16 Que veut dire « mort de l’auteur » ?
Barthes part d’un bref passage puisé dans Sarrasine de Balzac, une nouvelle publiée en 1830. Parlant d’un castrat, Balzac écrit :
C’était la femme, avec ses peurs soudaines, ses caprices sans raison, ses troubles instinctifs, ses audaces sans cause, ses bravades et sa délicieuse finesse de sentiments.

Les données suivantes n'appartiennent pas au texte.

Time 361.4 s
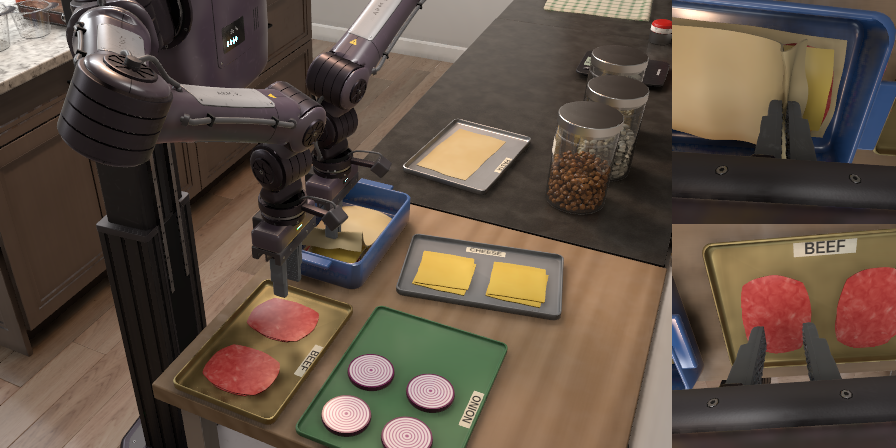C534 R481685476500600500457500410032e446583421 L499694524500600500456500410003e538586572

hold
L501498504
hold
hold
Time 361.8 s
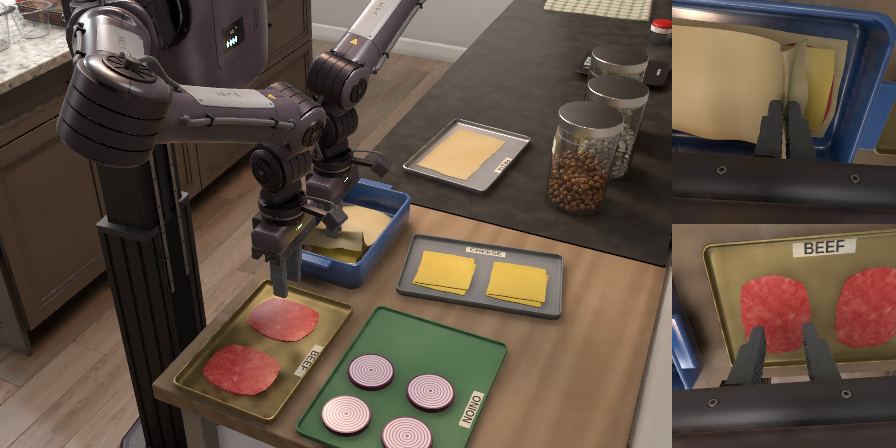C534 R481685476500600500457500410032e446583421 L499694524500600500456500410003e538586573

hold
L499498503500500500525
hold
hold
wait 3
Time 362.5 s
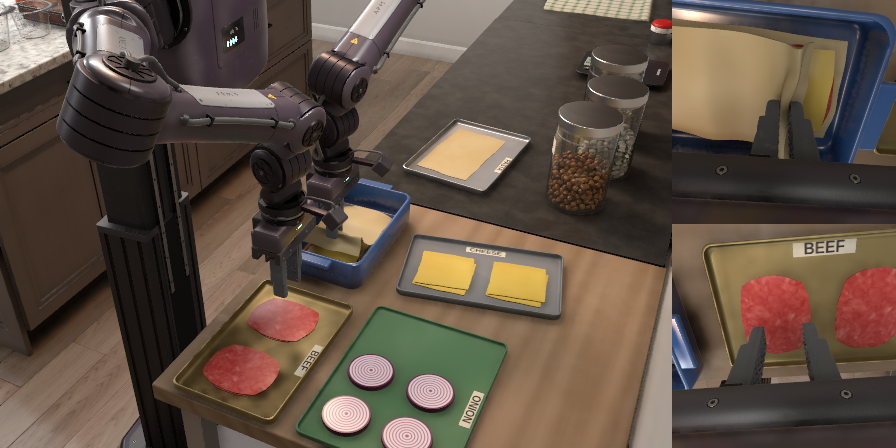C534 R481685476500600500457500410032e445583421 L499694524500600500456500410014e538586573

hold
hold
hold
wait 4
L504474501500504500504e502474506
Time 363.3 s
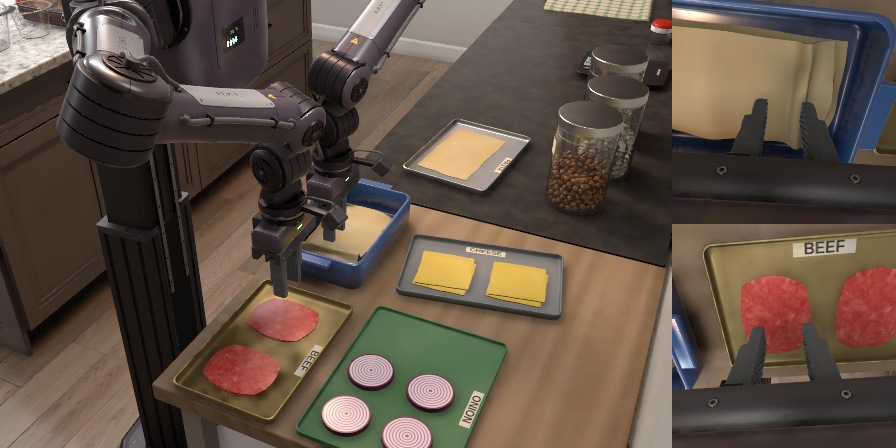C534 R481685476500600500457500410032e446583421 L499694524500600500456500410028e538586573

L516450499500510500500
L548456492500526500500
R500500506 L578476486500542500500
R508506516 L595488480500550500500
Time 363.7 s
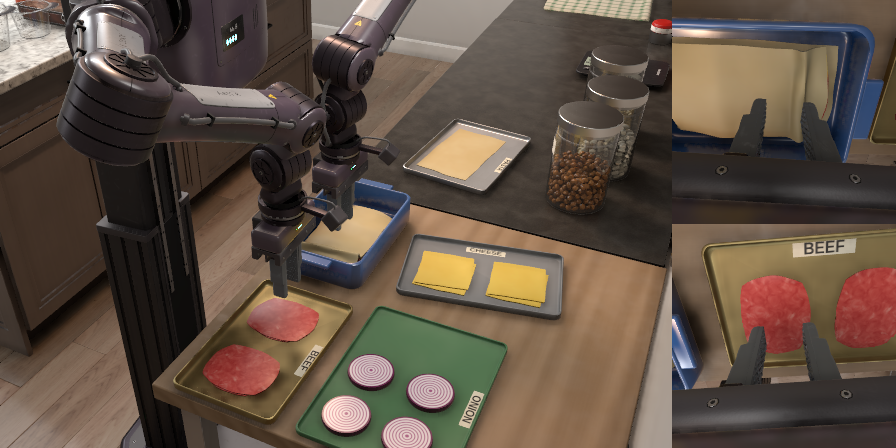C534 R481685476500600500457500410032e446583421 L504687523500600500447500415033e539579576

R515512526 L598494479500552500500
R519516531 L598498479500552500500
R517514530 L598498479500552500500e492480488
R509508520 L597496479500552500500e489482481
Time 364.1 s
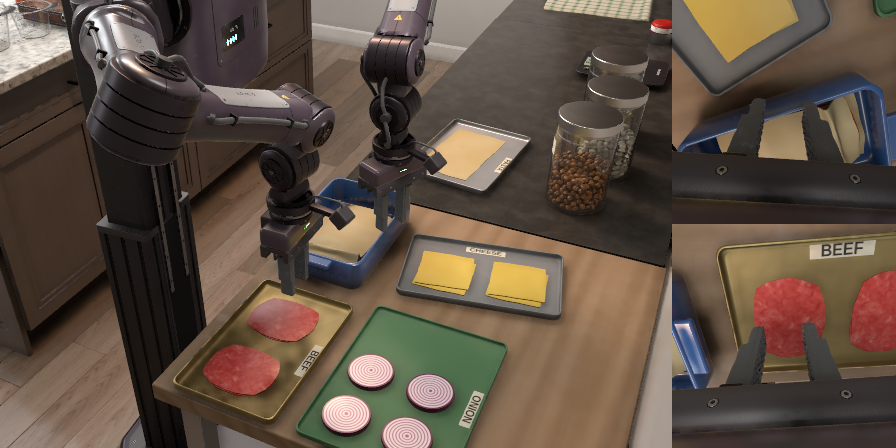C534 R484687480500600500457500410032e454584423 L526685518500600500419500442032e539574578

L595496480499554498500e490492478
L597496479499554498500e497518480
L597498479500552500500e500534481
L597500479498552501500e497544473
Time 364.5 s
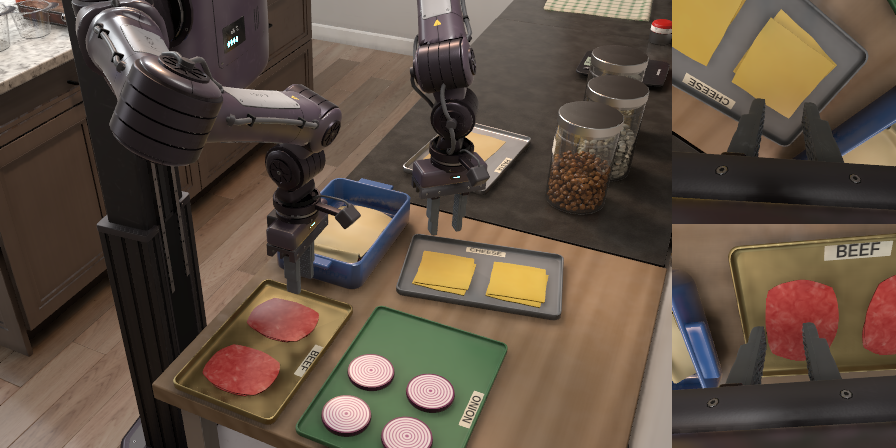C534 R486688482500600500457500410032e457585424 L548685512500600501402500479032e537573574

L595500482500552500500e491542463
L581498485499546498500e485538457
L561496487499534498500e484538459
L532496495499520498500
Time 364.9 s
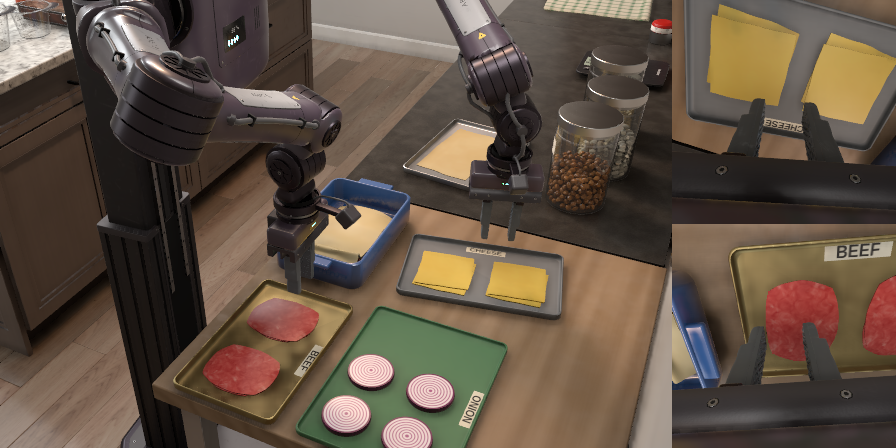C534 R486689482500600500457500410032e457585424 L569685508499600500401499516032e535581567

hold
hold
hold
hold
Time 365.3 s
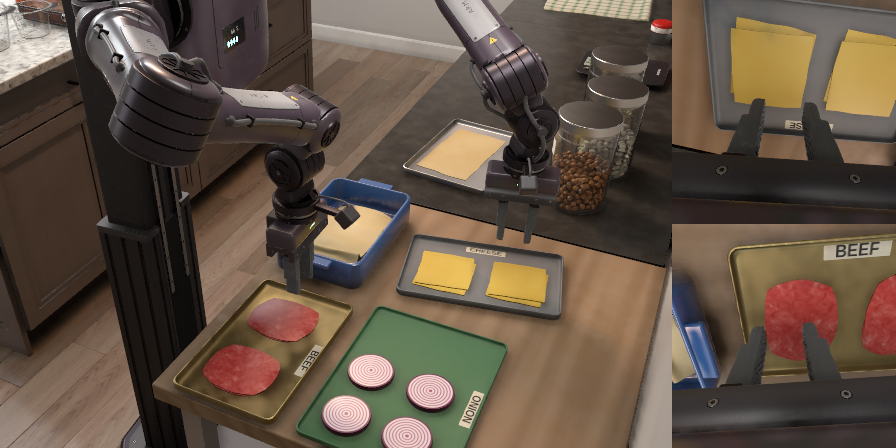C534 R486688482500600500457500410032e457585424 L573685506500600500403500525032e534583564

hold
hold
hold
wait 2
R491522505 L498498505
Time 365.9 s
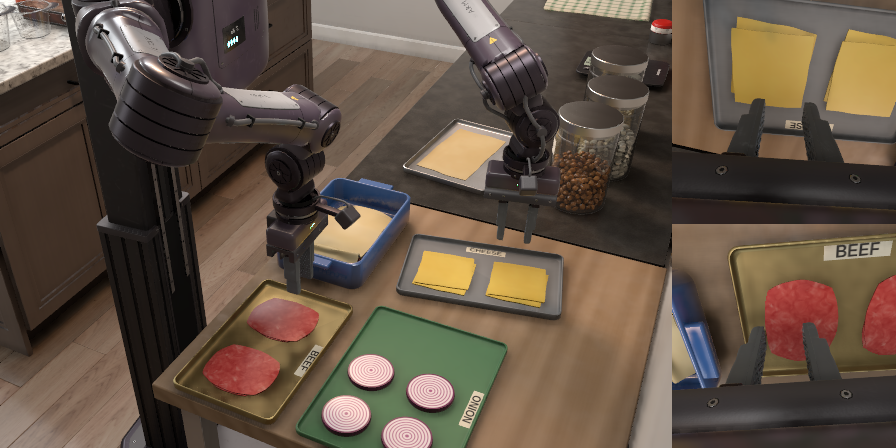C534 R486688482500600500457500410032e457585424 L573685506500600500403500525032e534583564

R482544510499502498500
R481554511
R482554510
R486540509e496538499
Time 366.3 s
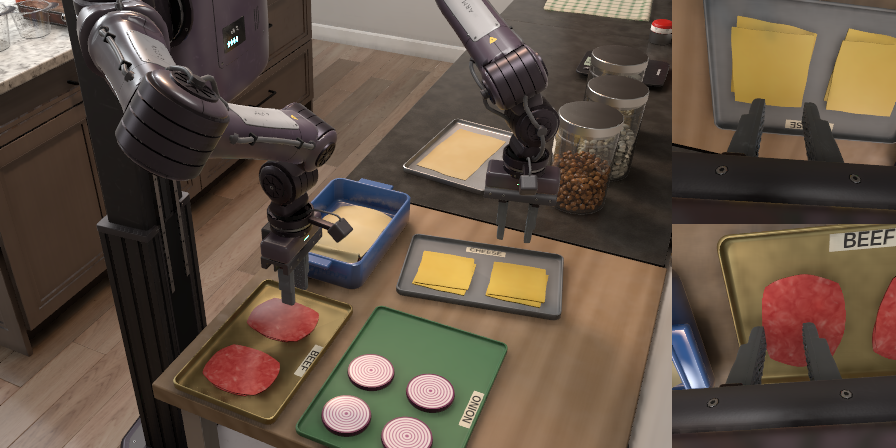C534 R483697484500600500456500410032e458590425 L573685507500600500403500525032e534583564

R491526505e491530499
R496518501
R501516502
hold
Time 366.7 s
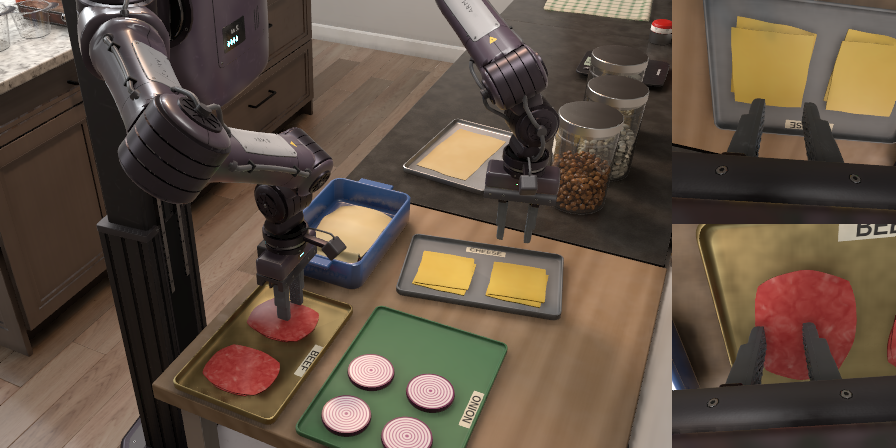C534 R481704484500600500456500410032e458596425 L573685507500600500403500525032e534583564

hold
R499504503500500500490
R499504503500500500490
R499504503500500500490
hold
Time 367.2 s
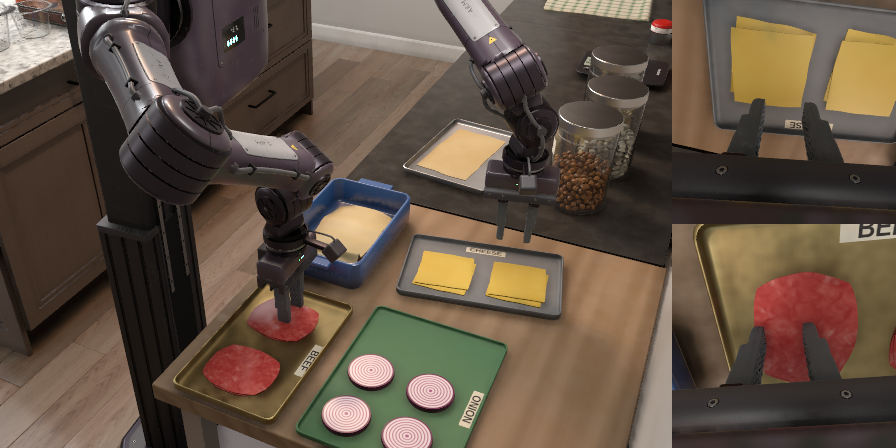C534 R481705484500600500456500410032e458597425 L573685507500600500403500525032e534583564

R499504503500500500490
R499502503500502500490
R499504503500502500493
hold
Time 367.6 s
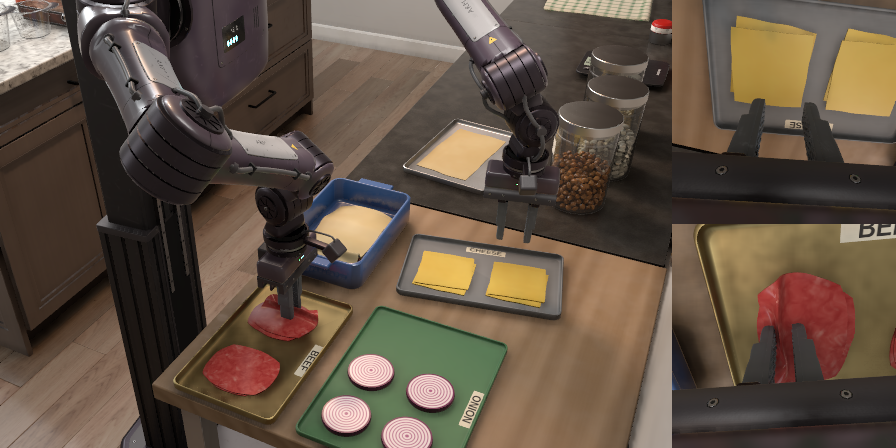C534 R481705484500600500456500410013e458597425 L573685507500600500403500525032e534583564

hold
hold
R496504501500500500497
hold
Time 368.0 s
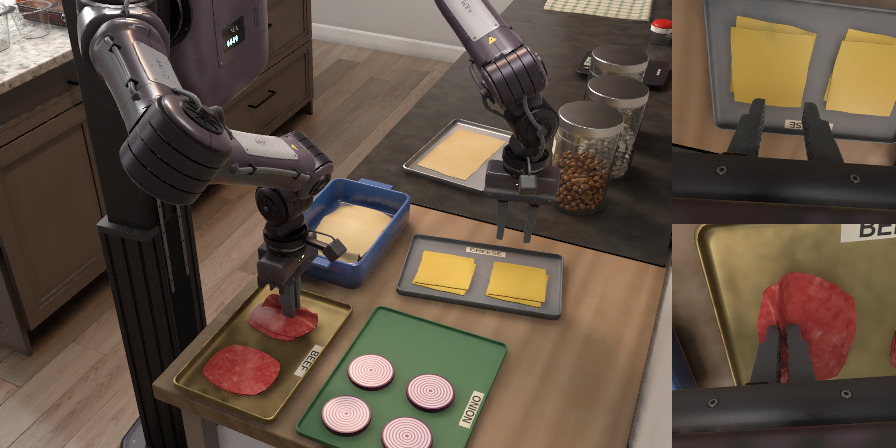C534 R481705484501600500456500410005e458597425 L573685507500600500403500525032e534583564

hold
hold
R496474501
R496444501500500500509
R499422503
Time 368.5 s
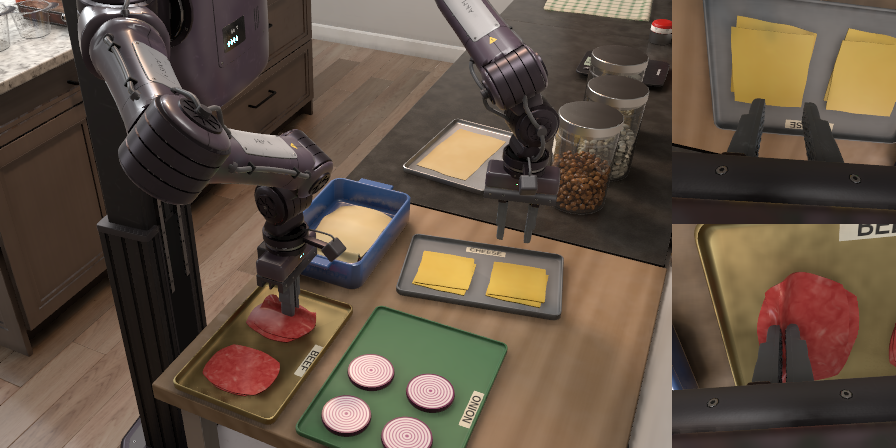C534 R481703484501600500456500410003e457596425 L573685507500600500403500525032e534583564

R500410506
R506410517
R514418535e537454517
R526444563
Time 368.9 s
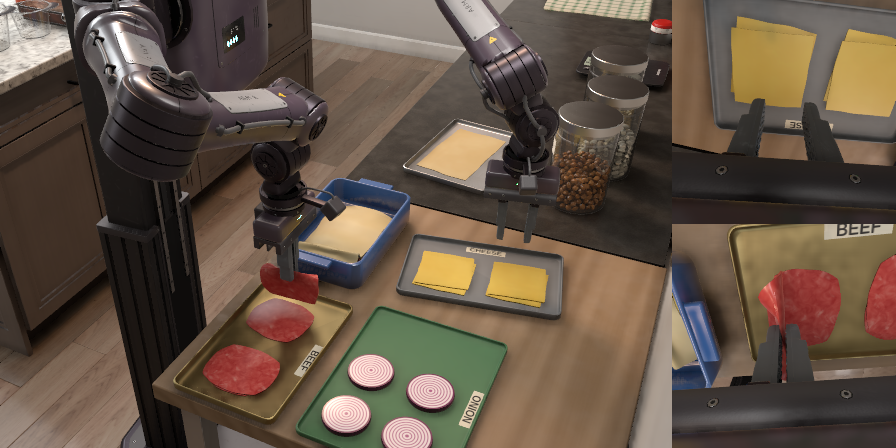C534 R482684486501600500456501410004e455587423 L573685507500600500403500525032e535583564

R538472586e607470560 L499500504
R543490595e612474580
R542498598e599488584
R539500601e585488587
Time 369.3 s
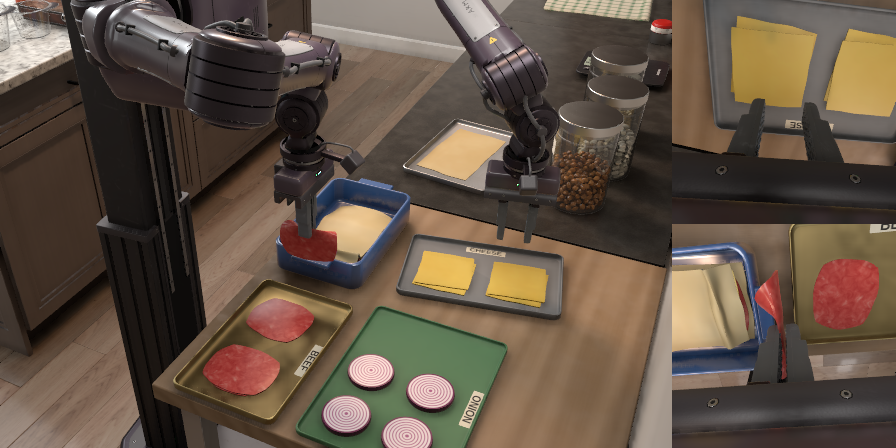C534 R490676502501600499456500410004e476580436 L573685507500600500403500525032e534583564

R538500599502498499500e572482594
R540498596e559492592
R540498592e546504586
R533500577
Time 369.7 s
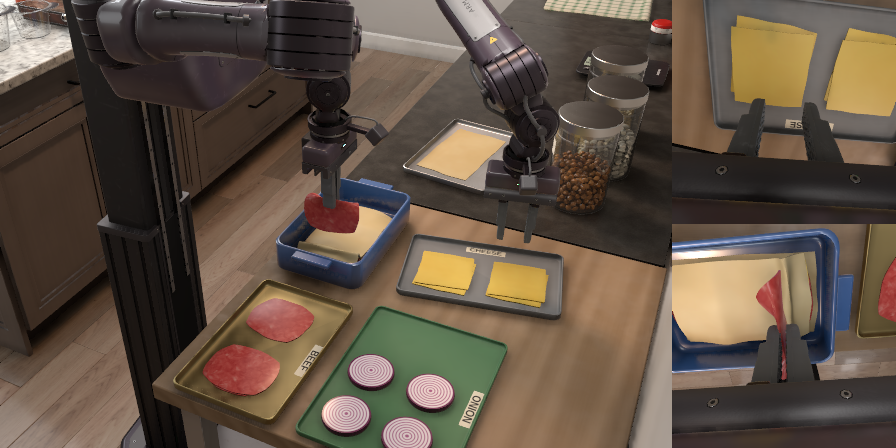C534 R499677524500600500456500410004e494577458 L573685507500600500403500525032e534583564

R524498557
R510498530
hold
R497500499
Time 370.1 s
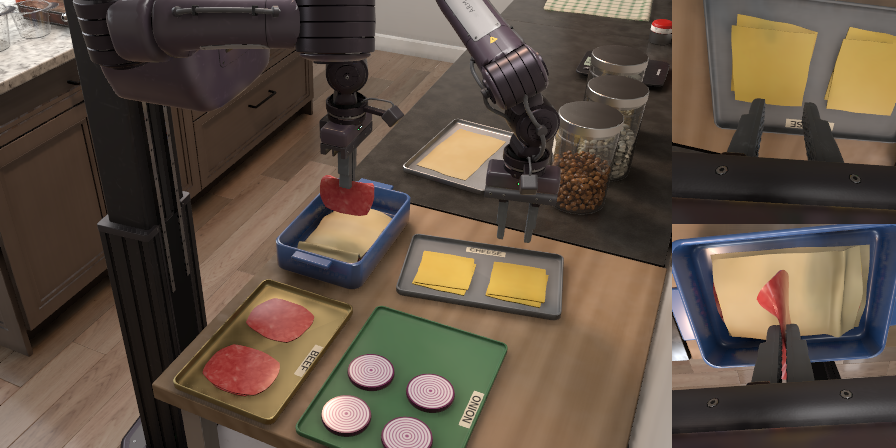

Qui parle ? demande alors Barthes :
Qui parle ainsi ? Est-ce le héros de la nouvelle, intéressé à ignorer le castrat qui se cache sous la femme ? Est-ce l’individu Balzac, pourvu par son expérience personnelle d’une philosophie de la femme ? Est-ce l’auteur Balzac, professant des idées « littéraires » sur la féminité ? Est-ce la sagesse universelle ? La psychologie romantique? Il sera à tout jamais impossible de le savoir, pour la bonne raison que l’écriture est destruction de toute voix, de toute origine. L’écriture, c’est ce neutre, ce composite, cet oblique où fuit notre sujet, le noir-et-blanc où vient se perdre toute identité, à commencer par celle-là même du corps qui écrit.
Et, ajoute Barthes, ce n’est pas nouveau, mais on ne s’en était pas aussi nettement aperçu jusqu’ici.